Capital Account
  
So, don't confuse this with current account. It hates that. They're like siblings who are both actors and look kind of similar, but one (current account) is way more famous. Capital account is like the Billy Baldwin/Kate Mara in this equation.
Current account measures money moving in and out of a country as part of foreign trade...exports/imports as well as just chunks of cash getting moved. Capital account measures foreign ownership of domestic assets (as well as U.S. ownership of overseas assets). So, if a Chinese company buys the Statue of Liberty, that would get recorded in the capital account figures. But if China buys a bunch of U.S. copper to make its own statue in China, that would get recorded under current account.
The U.S. government reports these figures on a monthly basis, with people focusing on the changes over time. A positive reading for capital account on one of these monthly reports means foreigners bought more U.S. assets or U.S. companies have sold their overseas assets.

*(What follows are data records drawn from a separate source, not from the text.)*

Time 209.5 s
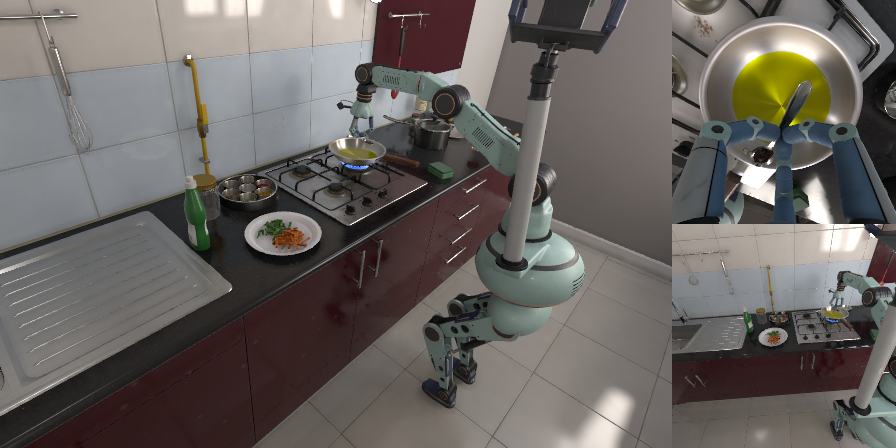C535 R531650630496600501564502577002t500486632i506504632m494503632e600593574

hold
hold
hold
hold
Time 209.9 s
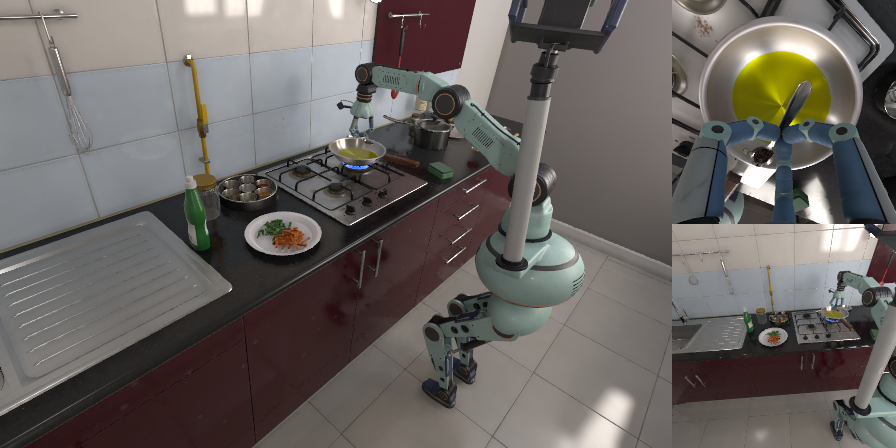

Actually, there's always a mixture of both, but a positive number means more foreign buying than U.S. selling. ("Positive" here means "above zero," not necessarily "positive" meaning "good." Whether it's good or not is more of a political/philosophical decision...you're on your own on that one.)
A negative number (below zero) means either foreign holders are selling U.S. assets, or U.S. companies are increasing their holdings of foreign assets (again, we're talking on a net basis). Basically, cash is moving out of the country.
Despite tensions stemming from people mixing them up all the time, don't worry about the relationship between current account and capital account. They're cool. The two of them work with each other all the time...together, they make up a country's balance of payments.